Ce n'était qu'un anneaux en argent, sans grand intérêt à première vu. Simple, discret, oubliable.

Je l'enfila à mon doigt, et une vive lumière fusa dans l'espace. Elle fut si brève qu'on aurait presque dit le flash d'un appareil photo, quand je retrouva une vision nette je me rendis compte qu'elle n'était autre qu'un éclat de magie.

La bague entourait toujours mon doigt, mais sur sa couleur argenté s'était gravé une suite de nombre, de un à treize.

Et sur le sol, douze autre anneaux similaire étaient apparu.

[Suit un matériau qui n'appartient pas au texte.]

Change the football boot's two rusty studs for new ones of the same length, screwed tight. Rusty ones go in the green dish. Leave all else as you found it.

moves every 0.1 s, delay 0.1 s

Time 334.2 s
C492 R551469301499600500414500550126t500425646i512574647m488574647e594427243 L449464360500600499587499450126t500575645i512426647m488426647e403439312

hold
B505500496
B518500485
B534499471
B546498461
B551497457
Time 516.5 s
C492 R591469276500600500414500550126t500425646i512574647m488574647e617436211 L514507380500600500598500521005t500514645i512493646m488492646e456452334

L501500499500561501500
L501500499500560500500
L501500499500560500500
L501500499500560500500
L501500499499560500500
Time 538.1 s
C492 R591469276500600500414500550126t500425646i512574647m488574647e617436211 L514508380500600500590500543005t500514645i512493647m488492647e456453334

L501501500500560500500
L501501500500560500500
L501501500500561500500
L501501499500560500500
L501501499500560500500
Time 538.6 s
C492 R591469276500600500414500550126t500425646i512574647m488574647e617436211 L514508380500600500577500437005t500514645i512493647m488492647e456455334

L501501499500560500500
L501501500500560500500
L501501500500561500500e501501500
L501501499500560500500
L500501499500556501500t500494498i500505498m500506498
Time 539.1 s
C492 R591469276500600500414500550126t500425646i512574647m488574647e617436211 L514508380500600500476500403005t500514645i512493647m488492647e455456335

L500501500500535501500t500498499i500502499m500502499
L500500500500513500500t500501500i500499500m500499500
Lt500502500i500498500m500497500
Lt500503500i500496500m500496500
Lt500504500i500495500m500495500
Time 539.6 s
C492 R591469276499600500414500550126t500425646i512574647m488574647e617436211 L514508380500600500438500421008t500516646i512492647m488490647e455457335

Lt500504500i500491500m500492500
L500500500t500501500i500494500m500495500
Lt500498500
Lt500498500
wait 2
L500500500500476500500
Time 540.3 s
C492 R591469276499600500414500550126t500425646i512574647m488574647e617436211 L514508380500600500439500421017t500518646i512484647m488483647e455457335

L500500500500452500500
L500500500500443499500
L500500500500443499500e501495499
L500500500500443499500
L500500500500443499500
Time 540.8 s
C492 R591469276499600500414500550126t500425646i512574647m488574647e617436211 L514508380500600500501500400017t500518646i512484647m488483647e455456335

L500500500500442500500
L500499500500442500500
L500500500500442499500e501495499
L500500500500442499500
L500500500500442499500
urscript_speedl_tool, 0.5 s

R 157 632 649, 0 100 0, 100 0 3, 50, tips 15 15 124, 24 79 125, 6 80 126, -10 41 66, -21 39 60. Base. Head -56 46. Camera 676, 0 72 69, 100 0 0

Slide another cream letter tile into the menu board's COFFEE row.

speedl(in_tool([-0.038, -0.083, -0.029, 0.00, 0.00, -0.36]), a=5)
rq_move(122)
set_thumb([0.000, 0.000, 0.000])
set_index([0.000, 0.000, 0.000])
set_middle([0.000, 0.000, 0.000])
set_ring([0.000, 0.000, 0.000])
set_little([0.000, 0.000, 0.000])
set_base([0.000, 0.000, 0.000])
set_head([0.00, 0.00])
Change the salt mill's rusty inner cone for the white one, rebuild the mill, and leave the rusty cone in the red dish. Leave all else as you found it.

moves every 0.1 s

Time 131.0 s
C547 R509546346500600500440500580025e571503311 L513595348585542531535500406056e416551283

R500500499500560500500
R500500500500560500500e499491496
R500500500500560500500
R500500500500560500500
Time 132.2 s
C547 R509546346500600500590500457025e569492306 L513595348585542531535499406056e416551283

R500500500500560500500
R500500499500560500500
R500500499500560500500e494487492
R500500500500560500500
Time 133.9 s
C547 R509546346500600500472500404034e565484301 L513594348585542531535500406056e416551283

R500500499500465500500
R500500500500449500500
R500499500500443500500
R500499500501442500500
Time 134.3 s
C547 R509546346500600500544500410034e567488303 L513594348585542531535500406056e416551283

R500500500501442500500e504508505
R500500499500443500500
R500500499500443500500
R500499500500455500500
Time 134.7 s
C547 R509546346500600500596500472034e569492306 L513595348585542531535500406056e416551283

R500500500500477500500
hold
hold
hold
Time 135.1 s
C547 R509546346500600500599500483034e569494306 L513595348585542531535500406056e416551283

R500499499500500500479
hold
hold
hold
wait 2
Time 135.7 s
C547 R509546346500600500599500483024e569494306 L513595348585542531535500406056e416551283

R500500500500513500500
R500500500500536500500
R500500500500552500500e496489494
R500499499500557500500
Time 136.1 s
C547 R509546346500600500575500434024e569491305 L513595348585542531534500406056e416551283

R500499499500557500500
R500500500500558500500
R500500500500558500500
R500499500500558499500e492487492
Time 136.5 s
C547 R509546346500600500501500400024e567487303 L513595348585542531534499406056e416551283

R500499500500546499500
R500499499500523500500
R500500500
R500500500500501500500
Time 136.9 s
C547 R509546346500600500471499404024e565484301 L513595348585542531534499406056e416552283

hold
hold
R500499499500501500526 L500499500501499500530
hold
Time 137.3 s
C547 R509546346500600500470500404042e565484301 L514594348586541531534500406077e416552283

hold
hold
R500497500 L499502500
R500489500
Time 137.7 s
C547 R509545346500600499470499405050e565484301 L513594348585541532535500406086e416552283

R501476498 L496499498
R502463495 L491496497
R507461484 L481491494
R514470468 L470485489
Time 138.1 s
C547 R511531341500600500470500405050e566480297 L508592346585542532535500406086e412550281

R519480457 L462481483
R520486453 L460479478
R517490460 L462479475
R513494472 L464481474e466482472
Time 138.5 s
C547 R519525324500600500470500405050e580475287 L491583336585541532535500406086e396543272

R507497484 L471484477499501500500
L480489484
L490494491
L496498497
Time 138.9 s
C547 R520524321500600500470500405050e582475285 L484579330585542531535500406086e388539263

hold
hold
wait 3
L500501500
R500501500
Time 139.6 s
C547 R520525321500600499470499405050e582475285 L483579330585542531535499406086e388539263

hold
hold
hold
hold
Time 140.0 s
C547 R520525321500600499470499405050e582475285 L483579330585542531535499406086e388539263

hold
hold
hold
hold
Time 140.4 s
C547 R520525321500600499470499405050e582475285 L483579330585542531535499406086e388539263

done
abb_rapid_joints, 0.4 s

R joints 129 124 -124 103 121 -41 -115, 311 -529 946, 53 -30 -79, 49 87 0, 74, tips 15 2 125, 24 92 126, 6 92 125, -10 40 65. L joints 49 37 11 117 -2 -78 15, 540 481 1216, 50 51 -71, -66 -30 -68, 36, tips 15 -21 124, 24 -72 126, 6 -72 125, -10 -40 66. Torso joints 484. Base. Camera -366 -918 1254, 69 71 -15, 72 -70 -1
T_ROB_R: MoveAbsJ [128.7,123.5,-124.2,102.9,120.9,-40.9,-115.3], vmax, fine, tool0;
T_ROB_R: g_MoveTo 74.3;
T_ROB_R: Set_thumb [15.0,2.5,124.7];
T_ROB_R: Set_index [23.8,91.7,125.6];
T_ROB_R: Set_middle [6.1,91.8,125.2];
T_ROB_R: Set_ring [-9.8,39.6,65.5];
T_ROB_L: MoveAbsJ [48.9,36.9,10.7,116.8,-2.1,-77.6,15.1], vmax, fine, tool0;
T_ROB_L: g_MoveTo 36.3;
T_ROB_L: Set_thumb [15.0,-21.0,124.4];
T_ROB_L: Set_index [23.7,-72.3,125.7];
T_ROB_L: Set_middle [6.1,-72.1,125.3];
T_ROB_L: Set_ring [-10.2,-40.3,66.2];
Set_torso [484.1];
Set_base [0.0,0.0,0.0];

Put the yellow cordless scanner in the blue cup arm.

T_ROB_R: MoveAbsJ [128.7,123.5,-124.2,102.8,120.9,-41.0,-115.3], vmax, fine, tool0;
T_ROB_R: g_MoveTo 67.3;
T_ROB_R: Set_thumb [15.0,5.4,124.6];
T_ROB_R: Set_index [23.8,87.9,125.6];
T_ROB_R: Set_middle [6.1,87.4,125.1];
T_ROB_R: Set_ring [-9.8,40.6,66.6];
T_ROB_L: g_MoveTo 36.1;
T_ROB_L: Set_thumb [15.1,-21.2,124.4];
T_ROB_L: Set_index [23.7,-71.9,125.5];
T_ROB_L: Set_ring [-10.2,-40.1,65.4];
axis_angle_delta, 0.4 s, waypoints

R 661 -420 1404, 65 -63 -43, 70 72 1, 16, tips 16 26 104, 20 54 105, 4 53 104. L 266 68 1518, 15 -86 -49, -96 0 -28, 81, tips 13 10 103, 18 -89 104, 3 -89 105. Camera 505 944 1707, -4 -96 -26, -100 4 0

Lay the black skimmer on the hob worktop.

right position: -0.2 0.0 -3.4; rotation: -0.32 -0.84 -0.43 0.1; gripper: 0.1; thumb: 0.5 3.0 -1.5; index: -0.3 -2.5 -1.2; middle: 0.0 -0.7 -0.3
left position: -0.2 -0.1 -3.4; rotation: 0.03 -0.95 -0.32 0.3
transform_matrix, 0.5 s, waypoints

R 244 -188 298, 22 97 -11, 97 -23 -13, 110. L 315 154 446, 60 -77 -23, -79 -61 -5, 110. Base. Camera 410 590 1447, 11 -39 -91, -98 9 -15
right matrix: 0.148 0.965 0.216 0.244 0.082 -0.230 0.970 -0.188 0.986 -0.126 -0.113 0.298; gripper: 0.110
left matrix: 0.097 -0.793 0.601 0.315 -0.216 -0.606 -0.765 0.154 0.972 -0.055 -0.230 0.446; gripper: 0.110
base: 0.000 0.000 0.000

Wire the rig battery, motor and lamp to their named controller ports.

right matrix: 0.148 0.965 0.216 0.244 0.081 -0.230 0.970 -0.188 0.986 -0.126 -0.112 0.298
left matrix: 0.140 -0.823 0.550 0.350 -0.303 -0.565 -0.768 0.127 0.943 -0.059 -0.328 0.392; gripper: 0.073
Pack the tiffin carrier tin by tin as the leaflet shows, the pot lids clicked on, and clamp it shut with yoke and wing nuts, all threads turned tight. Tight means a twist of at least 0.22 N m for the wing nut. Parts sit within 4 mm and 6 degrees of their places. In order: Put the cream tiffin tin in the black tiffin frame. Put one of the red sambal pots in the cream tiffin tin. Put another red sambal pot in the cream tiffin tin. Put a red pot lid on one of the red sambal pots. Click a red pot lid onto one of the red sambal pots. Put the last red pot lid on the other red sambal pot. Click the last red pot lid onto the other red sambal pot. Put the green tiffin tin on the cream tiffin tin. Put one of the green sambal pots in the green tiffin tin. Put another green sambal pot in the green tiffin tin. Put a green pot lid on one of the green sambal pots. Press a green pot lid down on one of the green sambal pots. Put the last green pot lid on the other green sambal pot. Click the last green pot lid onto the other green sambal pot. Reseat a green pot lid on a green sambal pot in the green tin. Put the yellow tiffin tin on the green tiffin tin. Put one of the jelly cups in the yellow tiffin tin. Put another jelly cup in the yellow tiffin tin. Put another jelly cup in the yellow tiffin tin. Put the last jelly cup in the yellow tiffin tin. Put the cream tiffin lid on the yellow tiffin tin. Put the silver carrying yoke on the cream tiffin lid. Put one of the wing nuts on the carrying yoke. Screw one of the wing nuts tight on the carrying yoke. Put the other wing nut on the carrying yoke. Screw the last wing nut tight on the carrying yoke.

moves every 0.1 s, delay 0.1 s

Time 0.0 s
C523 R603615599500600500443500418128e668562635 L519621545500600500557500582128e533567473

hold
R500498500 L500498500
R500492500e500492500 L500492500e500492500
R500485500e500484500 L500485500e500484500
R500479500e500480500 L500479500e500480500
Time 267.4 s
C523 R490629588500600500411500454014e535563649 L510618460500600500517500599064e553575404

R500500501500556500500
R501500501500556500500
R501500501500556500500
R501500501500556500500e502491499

Sans être capable de contrôler quoi que ce soit, de prendre le temps de réfléchir ou de prendre conscience qu'il se passait quelque-chose d'étrange, les larmes dévalèrent de nouveau mon visage tordu. Je me laissais tomber contre une étagère et pleurais, encore et encore, sans savoir quelle émotion provoquait cette folie de sanglot.

Tout ce dont j'étais persuadé à cet instant, c'est que l'une de ces bagues était pour Joshua.

Est-ce que cette pensée me rendait heureux ? Triste ? Aucune idée, je pleurais seulement.

Parce-que je n'avais aucune idée de ce que je pouvais faire d'autre.